While we appreciate Martin’s exuberance, there are several beers that can pair well with food of all kinds. That said, we absolutely agree that wine and barbecue are an underrated duo.

How to Pair BBQ with Wine

Martin’s book features further details on his favorite wines to pair with certain types of meats and specific cuts, as well as storage and drinking tips to derive the most pleasure from a simple yet satisfying meal.

When it comes to West Tennessee’s whole-hog barbecue, Martin’s favorite pairings are bright, slightly tannic Carignan or a dry, European-style pinot noir, and he says you can never go wrong with Champagne and smoked chicken.

We also asked the folks at the ever-popular Scribe Winery, where Martin hosts an annual dinner each August, and George Miliotes, a master sommelier and proprietor of Wine Bar George at Disney Springs in Orlando, Florida, to share their top recs for various types of barbecue.

Scribe says that Martin loves their Estate Riesling, and with good reason, as it has a vibrancy that recharges the palate and manages to cut through the barbecue fat in a refreshing way. They also recommend their chilled red Mission wine, which is a bit spicier and has a pleasing rustic texture that makes for a beautiful barbecue pairing.

“Barbecue is about the fatty richness that is innate to the low and slow cook that is barbecue,” says Miliotes. “The acidity, or crispness, of wines plays off the richness, making each bite of the barbecue taste as flavorful as the first.”

We asked Miliotes to round out our list by sharing pairings for other popular styles of regional barbecue across the U.S. He notes that the fruitfulness or residual sweetness in the wines he recommends helps offset any spice in the barbecue to ensure each bite is as delicious as the first.

  • Texas BBQ: “Texas barbecue demands a riesling—German kabinett or halbtrocken. The crispness of the riesling allows the richness of the ‘cue to show through, while the touch of sweetness complements the spiciness.”
  • Kansas City BBQ: Miliotes says that fans of Kansas City barbecue will do well to lean into a tannic red wine, and advises opting for a top-quality cru Beaujolais.
  • North Carolina BBQ: “The epic trio of smoky, spicy, and sweet in North Carolina barbecue presents the opportunity for Vouvray to shine as a wine pairing. Vouvray’s fruitiness works with the spicy, acidity offsets the smoky, and minerality complements the sweet.”
  • South Carolina BBQ: Miliotes says there’s something special about cross-cultural food and wine pairings, and he loves to serve South Carolina barbecue with Champagne.
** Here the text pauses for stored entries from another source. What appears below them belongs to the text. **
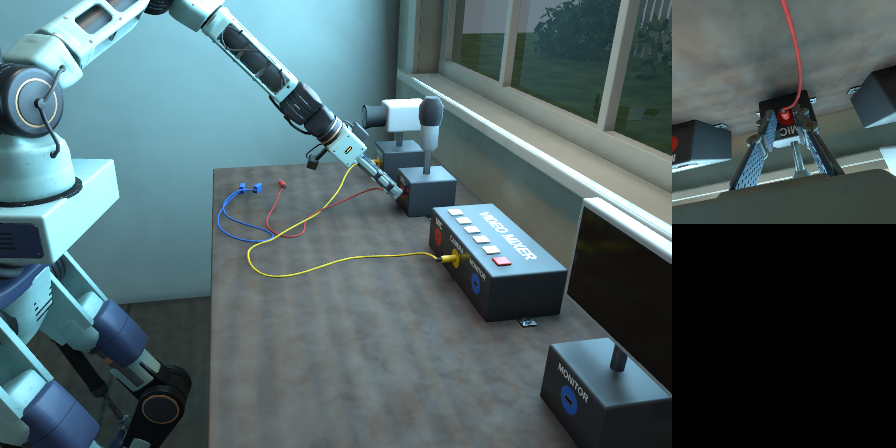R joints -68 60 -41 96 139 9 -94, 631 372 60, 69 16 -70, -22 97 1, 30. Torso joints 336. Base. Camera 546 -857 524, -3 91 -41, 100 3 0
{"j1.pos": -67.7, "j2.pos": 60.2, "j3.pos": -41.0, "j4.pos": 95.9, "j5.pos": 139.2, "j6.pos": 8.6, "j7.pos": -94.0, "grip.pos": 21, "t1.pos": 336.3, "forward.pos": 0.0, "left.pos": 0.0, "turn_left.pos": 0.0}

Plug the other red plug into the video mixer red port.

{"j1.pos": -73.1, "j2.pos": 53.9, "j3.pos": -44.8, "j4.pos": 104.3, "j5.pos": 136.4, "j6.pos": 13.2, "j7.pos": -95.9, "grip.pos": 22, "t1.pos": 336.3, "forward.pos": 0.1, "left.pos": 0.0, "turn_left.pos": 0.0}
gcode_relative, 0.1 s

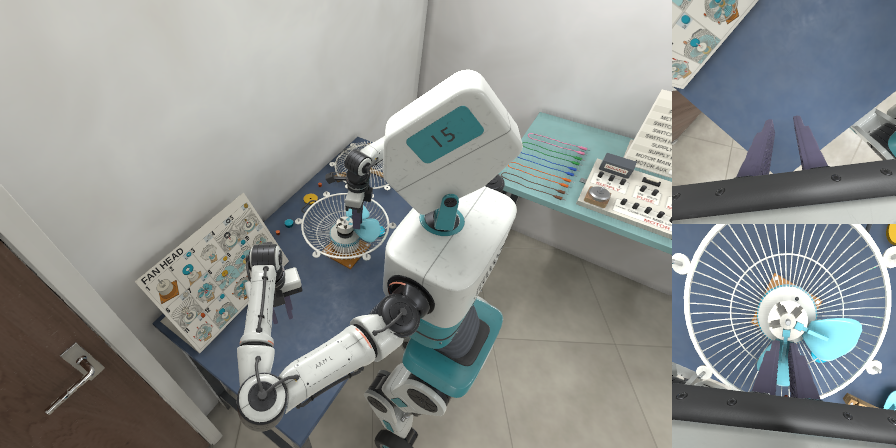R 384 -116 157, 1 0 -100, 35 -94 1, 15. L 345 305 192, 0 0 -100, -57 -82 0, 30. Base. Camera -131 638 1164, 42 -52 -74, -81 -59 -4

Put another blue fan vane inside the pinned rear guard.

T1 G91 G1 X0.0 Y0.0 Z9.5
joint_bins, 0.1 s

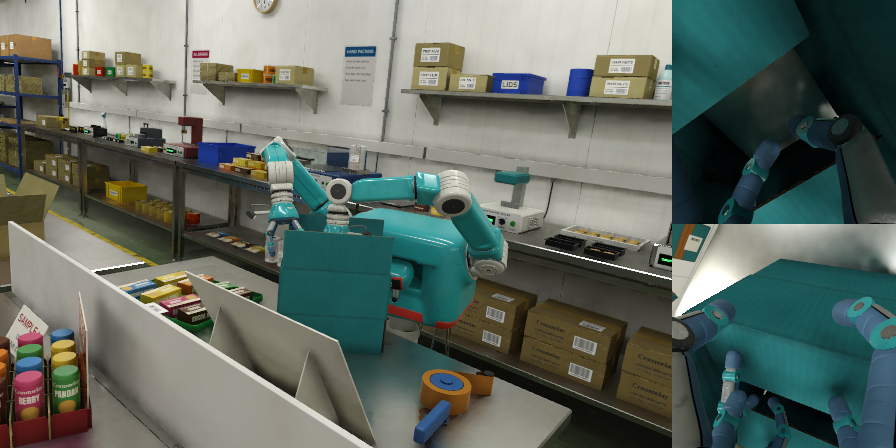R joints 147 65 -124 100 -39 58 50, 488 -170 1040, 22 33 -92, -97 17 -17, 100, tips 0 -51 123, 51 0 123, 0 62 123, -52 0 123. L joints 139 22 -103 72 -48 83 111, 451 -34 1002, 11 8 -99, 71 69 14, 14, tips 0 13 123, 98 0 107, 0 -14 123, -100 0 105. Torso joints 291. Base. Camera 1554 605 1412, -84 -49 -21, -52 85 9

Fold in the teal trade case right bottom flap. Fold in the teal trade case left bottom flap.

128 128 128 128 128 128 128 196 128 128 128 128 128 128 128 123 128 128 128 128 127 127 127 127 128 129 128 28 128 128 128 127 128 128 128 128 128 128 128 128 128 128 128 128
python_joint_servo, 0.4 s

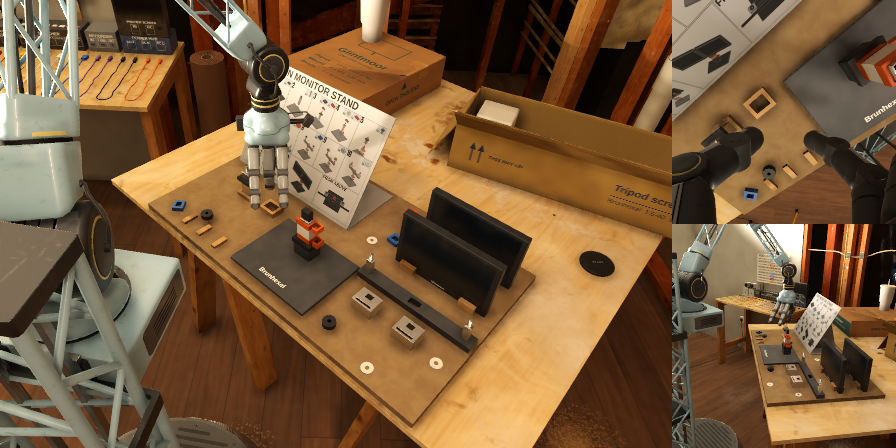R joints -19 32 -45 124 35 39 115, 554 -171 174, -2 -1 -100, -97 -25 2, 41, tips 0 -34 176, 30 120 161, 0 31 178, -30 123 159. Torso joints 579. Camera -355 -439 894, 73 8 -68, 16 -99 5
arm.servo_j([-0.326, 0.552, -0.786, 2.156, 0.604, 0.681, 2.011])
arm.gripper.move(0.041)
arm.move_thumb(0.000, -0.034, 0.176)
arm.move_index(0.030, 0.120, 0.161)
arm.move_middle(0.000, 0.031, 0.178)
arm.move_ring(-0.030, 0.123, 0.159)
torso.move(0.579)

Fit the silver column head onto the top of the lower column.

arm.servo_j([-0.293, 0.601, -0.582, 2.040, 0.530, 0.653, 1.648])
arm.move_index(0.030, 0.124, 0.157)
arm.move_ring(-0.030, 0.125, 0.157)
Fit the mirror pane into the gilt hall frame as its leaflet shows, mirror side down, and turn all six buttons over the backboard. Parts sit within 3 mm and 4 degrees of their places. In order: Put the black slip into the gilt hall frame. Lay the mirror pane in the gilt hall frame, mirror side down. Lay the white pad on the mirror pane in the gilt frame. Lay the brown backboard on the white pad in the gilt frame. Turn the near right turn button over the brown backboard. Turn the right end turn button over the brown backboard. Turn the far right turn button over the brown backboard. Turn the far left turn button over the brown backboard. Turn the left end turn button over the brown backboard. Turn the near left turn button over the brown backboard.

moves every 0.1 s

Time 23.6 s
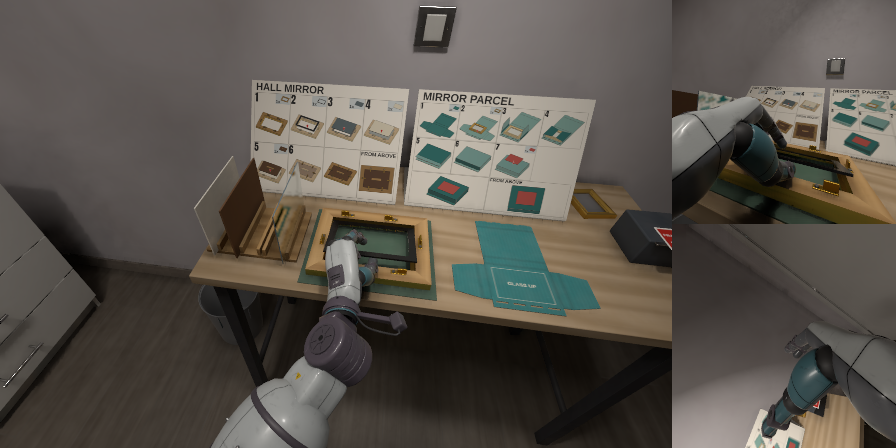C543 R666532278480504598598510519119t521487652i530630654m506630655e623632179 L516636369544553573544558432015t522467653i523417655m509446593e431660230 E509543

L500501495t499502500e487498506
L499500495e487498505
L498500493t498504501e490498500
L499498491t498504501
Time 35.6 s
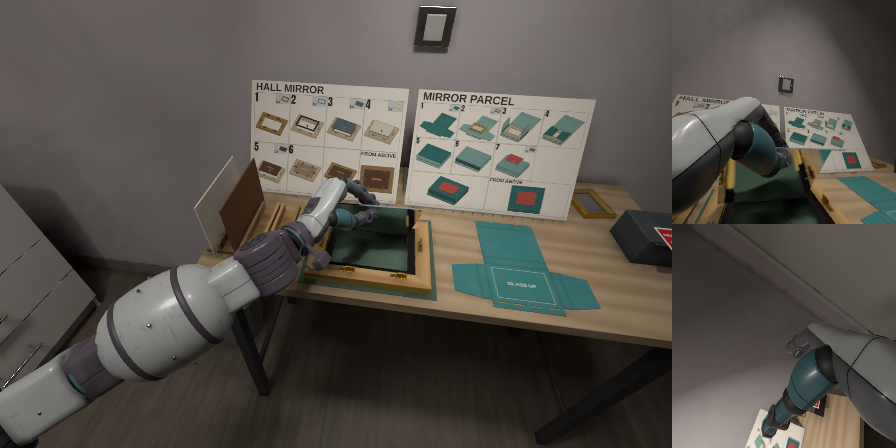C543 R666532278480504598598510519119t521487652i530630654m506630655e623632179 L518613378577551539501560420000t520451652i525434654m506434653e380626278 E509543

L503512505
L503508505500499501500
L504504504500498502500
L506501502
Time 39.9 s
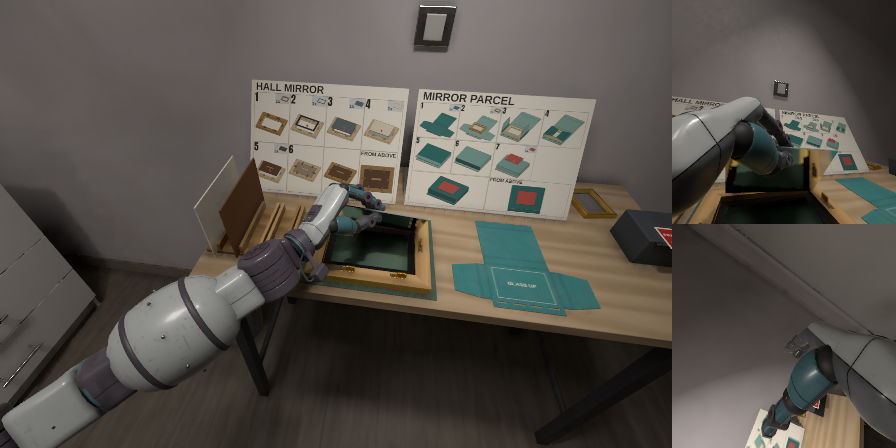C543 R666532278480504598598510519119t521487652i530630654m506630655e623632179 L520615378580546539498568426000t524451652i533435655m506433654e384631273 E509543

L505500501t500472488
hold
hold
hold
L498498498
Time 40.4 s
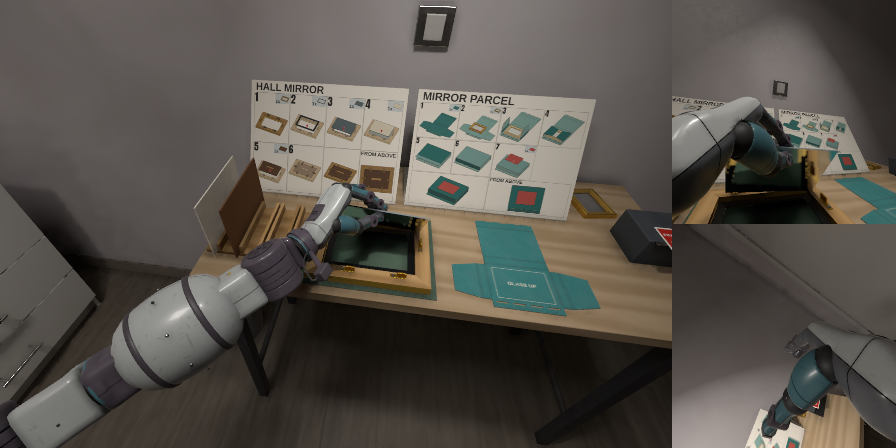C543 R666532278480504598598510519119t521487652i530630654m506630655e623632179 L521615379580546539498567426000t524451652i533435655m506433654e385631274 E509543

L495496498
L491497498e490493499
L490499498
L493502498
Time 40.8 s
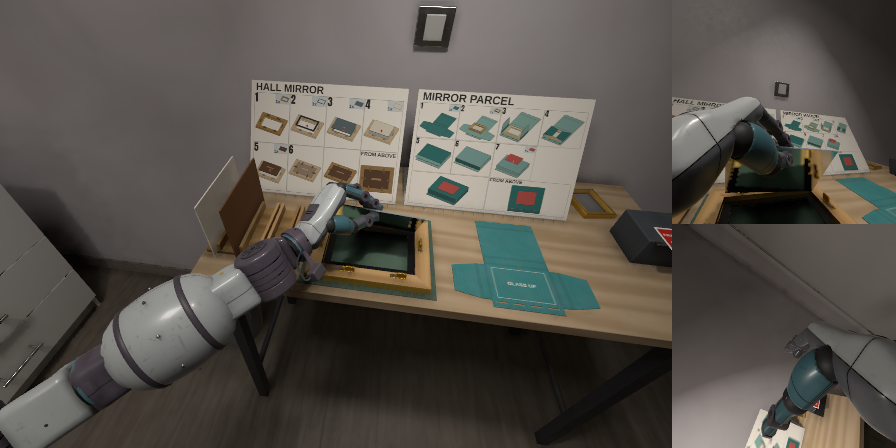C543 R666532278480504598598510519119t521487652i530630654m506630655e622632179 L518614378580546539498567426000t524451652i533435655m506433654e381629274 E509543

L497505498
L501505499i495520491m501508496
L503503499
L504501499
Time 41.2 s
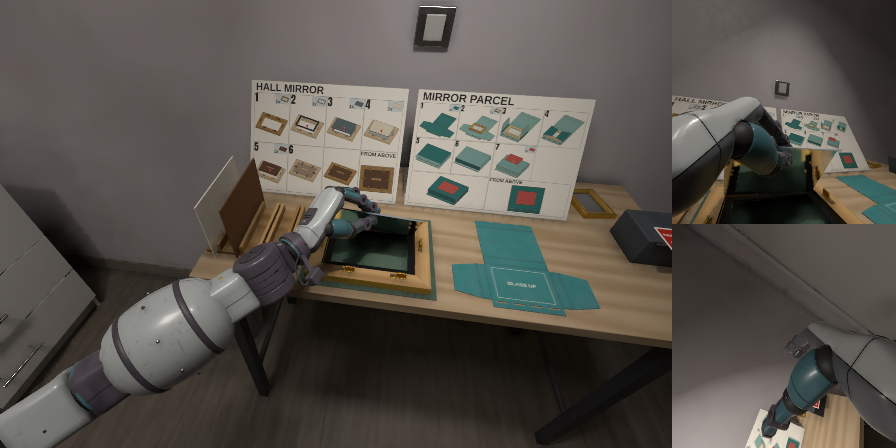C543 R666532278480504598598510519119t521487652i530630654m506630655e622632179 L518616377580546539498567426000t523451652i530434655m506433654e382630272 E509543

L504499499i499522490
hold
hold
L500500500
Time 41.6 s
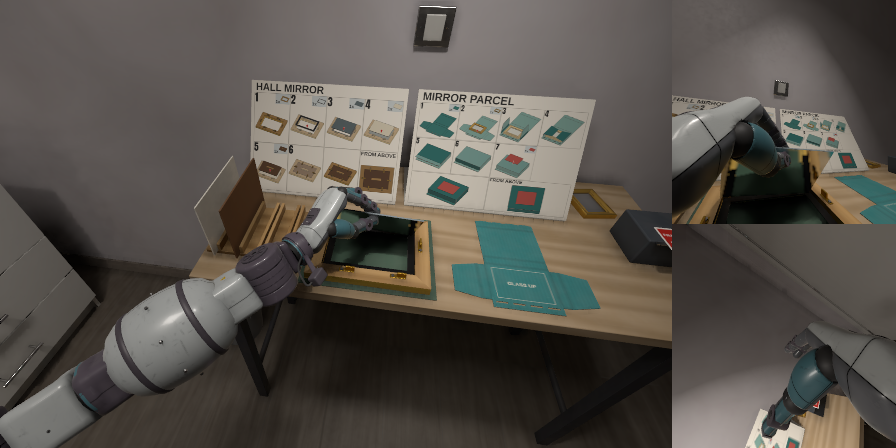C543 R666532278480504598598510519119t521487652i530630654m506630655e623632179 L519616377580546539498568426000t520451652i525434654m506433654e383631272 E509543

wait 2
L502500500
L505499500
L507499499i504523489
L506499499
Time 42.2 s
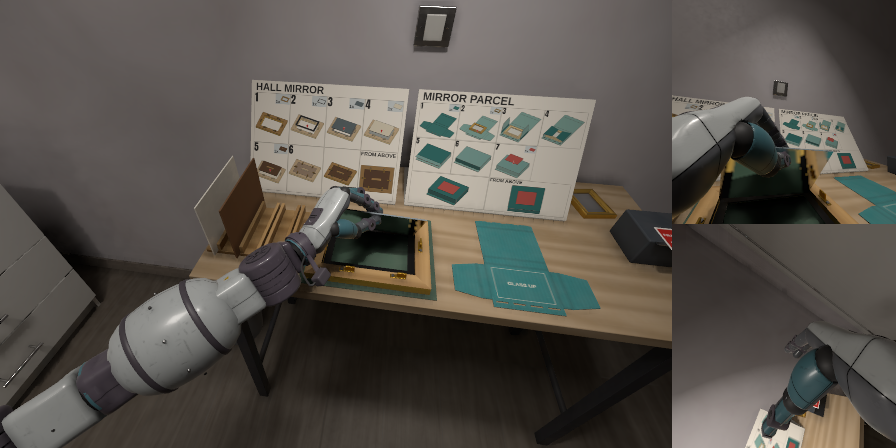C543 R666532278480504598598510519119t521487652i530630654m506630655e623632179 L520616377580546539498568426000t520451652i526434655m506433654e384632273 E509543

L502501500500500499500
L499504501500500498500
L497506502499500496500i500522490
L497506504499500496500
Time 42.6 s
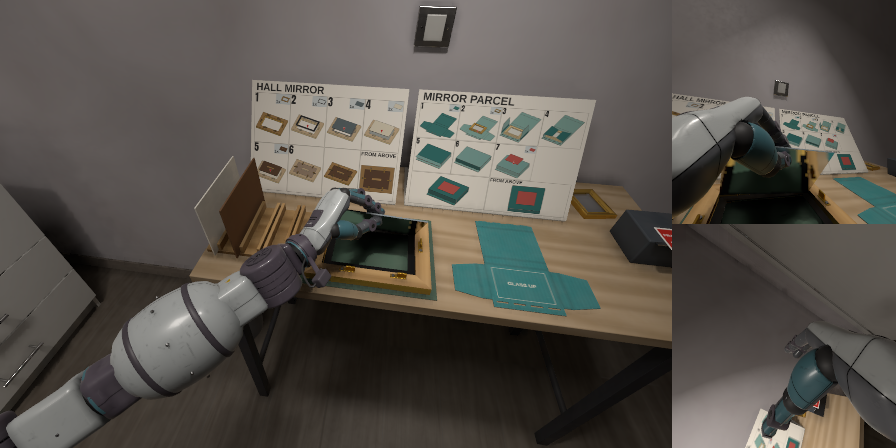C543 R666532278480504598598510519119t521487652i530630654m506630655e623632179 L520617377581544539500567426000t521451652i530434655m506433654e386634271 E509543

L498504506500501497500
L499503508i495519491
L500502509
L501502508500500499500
He says that the wine shows off the tangy yellow mustard and vinegar nuances of this type of regional barbecue perfectly.

At the end of the day, Martin says that offering wine pairings is relative, and it’s important to consider which varietals you enjoy most to get the best possible dining experience, whether you’re at one of his restaurants, cooking over an open pit in your backyard or at a fancy event.

Let this pairing advice inspire a bit of experimentation with new-to-you varietals and an epic weekend of making a whole-hog barbecue with your loved ones. Needless to say, you’ll need plenty of wine.